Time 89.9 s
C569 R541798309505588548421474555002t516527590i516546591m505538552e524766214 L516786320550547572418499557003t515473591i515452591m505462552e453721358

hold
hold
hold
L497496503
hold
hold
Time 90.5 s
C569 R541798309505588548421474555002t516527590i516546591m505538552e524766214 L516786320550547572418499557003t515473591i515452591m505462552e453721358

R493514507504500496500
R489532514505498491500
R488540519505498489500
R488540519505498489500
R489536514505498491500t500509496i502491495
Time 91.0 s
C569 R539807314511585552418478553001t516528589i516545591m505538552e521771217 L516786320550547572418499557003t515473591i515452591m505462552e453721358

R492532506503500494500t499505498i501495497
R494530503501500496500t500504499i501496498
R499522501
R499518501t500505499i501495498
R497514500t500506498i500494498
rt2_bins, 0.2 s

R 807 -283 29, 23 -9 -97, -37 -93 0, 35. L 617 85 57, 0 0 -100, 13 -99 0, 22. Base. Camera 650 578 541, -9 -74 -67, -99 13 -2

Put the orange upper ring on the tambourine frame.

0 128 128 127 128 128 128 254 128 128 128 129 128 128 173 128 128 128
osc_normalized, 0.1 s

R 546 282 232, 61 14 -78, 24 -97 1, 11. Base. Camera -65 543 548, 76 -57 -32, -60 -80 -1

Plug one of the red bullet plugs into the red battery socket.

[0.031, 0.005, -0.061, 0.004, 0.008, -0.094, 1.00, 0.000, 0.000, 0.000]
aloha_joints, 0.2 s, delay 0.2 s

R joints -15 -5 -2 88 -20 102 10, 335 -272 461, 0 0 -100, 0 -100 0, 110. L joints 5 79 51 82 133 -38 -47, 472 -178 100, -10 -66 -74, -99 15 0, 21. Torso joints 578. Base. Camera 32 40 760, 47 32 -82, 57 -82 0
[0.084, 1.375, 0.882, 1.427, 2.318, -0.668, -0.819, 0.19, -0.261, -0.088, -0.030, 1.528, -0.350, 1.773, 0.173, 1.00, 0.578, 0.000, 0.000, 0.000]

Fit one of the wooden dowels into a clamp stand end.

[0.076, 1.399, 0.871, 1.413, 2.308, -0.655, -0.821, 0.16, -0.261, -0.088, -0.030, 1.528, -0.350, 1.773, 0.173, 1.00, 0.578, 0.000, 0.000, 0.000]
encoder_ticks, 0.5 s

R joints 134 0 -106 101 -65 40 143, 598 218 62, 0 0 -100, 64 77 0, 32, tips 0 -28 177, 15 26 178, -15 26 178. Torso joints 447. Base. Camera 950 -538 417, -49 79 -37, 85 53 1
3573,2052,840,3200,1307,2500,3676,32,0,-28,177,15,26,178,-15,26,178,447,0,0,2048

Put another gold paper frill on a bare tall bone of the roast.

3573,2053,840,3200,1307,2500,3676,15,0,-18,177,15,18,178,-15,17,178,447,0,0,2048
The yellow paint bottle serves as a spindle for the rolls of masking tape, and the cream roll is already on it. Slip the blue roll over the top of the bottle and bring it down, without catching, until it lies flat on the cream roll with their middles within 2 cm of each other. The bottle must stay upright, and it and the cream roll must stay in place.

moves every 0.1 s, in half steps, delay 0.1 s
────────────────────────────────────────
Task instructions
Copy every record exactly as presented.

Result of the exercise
Time 89.9 s
C569 R541798309505588548421474555002t516527590i516546591m505538552e524766214 L516786320550547572418499557003t515473591i515452591m505462552e453721358

hold
hold
hold
L497496503
hold
hold
Time 90.5 s
C569 R541798309505588548421474555002t516527590i516546591m505538552e524766214 L516786320550547572418499557003t515473591i515452591m505462552e453721358

R493514507504500496500
R489532514505498491500
R488540519505498489500
R488540519505498489500
R489536514505498491500t500509496i502491495
Time 91.0 s
C569 R539807314511585552418478553001t516528589i516545591m505538552e521771217 L516786320550547572418499557003t515473591i515452591m505462552e453721358

R492532506503500494500t499505498i501495497
R494530503501500496500t500504499i501496498
R499522501
R499518501t500505499i501495498
R497514500t500506498i500494498
rt2_bins, 0.2 s

R 807 -283 29, 23 -9 -97, -37 -93 0, 35. L 617 85 57, 0 0 -100, 13 -99 0, 22. Base. Camera 650 578 541, -9 -74 -67, -99 13 -2

Put the orange upper ring on the tambourine frame.

0 128 128 127 128 128 128 254 128 128 128 129 128 128 173 128 128 128
osc_normalized, 0.1 s

R 546 282 232, 61 14 -78, 24 -97 1, 11. Base. Camera -65 543 548, 76 -57 -32, -60 -80 -1

Plug one of the red bullet plugs into the red battery socket.

[0.031, 0.005, -0.061, 0.004, 0.008, -0.094, 1.00, 0.000, 0.000, 0.000]
aloha_joints, 0.2 s, delay 0.2 s

R joints -15 -5 -2 88 -20 102 10, 335 -272 461, 0 0 -100, 0 -100 0, 110. L joints 5 79 51 82 133 -38 -47, 472 -178 100, -10 -66 -74, -99 15 0, 21. Torso joints 578. Base. Camera 32 40 760, 47 32 -82, 57 -82 0
[0.084, 1.375, 0.882, 1.427, 2.318, -0.668, -0.819, 0.19, -0.261, -0.088, -0.030, 1.528, -0.350, 1.773, 0.173, 1.00, 0.578, 0.000, 0.000, 0.000]

Fit one of the wooden dowels into a clamp stand end.

[0.076, 1.399, 0.871, 1.413, 2.308, -0.655, -0.821, 0.16, -0.261, -0.088, -0.030, 1.528, -0.350, 1.773, 0.173, 1.00, 0.578, 0.000, 0.000, 0.000]
encoder_ticks, 0.5 s

R joints 134 0 -106 101 -65 40 143, 598 218 62, 0 0 -100, 64 77 0, 32, tips 0 -28 177, 15 26 178, -15 26 178. Torso joints 447. Base. Camera 950 -538 417, -49 79 -37, 85 53 1
3573,2052,840,3200,1307,2500,3676,32,0,-28,177,15,26,178,-15,26,178,447,0,0,2048

Put another gold paper frill on a bare tall bone of the roast.

3573,2053,840,3200,1307,2500,3676,15,0,-18,177,15,18,178,-15,17,178,447,0,0,2048
The yellow paint bottle serves as a spindle for the rolls of masking tape, and the cream roll is already on it. Slip the blue roll over the top of the bottle and bring it down, without catching, until it lies flat on the cream roll with their middles within 2 cm of each other. The bottle must stay upright, and it and the cream roll must stay in place.

moves every 0.1 s, in half steps, delay 0.1 s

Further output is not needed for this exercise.